This is an Eval Central archive copy, find the original at drbethsnow.com.
Presenter: Jennifer Jewiss
Date: 25 October 2022
The presenter had reflective questions for the audience, so I figured I’d put mine here, along with my notes from the webinar.
Reflective questions 1: When I think of qualitative approaches to evaluation, the following words come to mind:
- open
- emergent
- unexpected
- nuance
- deep
- devalued by some
- harder than people think
They put together a book on qualitative methods in evaluation with chapters authored by many evaluators, then identified themes of what makes up quality in qualitative inquiry:
- acknowledging who you are and what you bring to the work (you)
- positionality
- how do facets of your identity, history, etc. intersect
- how does it enrich and limit your work as an evaluator?
- what blind spots do you have? what learning do you need to do?
- building and maintaining trusting relationships (us)
- throughout the entire evaluation
- employing sound & explicit methodology (process
- a wide array of things that can be done in qualitative inquiry
- staying true to the data (what we find)
- hearing and representing the voices and perspectives of participants
- be really conscious of what you might be bringing to bear on the data (our own priorities, biases, desires) – monitor that to “keep it in its proper place”

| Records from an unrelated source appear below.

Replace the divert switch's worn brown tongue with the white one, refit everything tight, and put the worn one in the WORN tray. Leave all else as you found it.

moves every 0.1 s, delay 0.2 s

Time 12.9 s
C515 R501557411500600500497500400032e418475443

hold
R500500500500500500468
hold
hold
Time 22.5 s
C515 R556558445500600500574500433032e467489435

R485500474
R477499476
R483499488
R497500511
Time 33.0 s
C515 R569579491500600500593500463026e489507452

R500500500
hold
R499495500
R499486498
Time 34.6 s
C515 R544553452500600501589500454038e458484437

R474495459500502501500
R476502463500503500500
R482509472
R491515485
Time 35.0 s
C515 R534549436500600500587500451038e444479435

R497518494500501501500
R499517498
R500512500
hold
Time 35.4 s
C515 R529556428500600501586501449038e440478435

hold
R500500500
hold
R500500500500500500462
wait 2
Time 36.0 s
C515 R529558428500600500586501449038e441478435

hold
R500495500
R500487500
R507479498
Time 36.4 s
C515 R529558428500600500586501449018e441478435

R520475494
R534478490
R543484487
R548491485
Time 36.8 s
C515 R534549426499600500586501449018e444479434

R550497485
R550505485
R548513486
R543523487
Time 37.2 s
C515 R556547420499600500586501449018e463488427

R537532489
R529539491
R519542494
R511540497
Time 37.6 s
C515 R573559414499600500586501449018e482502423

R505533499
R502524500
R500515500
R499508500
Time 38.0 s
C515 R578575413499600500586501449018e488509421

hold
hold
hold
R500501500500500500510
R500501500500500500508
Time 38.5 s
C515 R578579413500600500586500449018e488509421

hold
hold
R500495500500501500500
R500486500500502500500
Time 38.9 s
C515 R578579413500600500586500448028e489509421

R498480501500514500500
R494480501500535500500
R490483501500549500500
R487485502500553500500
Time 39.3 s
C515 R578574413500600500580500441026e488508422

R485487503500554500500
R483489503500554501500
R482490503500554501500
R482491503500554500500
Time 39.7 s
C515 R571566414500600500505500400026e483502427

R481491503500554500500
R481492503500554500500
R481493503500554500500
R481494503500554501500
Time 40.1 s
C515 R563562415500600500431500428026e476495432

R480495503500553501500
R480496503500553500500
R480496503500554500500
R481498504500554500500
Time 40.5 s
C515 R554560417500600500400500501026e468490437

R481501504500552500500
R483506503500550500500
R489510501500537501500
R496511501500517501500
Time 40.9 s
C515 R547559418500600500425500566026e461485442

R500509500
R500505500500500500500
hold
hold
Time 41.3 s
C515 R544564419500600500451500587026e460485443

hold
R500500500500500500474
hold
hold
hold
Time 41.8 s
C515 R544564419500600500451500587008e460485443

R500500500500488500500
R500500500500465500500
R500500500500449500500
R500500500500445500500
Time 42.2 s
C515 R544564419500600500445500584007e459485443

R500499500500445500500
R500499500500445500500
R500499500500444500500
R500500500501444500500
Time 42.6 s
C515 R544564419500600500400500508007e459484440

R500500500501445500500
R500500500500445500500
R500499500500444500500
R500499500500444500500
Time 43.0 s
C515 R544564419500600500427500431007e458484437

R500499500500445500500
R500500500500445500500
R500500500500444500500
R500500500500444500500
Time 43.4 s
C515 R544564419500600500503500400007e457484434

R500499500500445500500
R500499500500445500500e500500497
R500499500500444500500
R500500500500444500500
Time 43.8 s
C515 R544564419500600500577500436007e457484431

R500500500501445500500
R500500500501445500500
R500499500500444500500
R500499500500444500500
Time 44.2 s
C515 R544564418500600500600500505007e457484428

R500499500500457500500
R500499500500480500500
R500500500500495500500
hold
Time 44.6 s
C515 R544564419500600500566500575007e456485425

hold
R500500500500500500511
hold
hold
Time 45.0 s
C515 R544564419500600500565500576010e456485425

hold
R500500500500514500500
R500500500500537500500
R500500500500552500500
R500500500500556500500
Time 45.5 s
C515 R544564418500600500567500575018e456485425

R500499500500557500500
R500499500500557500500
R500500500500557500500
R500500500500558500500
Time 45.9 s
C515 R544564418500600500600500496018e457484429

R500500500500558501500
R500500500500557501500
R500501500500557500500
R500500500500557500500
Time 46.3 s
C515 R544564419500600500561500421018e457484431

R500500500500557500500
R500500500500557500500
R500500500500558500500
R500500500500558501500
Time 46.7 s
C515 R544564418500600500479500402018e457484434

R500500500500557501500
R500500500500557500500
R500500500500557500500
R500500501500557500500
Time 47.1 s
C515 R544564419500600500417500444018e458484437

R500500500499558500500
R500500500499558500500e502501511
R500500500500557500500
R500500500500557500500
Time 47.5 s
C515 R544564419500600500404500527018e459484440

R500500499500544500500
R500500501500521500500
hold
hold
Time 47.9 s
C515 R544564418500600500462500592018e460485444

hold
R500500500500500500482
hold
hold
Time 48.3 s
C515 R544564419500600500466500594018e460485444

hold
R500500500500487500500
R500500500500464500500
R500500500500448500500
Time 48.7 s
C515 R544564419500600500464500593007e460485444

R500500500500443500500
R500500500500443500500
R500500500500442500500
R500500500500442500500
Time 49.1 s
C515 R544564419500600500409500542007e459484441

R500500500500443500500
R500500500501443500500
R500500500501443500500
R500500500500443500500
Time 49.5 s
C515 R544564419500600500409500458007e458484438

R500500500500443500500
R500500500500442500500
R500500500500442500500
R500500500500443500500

- fostering learning (what we learn)
- helping everyone involved learn, including ourselves
- open-ended learning helps people to surface that tacit knowledge
- these things are not unique to qualitative
- a cycle, not linear. They wanted a spiral/dynamic diagram, but publisher suggested a cycle would be more clear
Reflective question 2: how might one use this model to information qualitative evaluation practice?
- presenter suggested that each of these elements could be a prompt for reflective writing or reflective art (drawing, collages, etc.)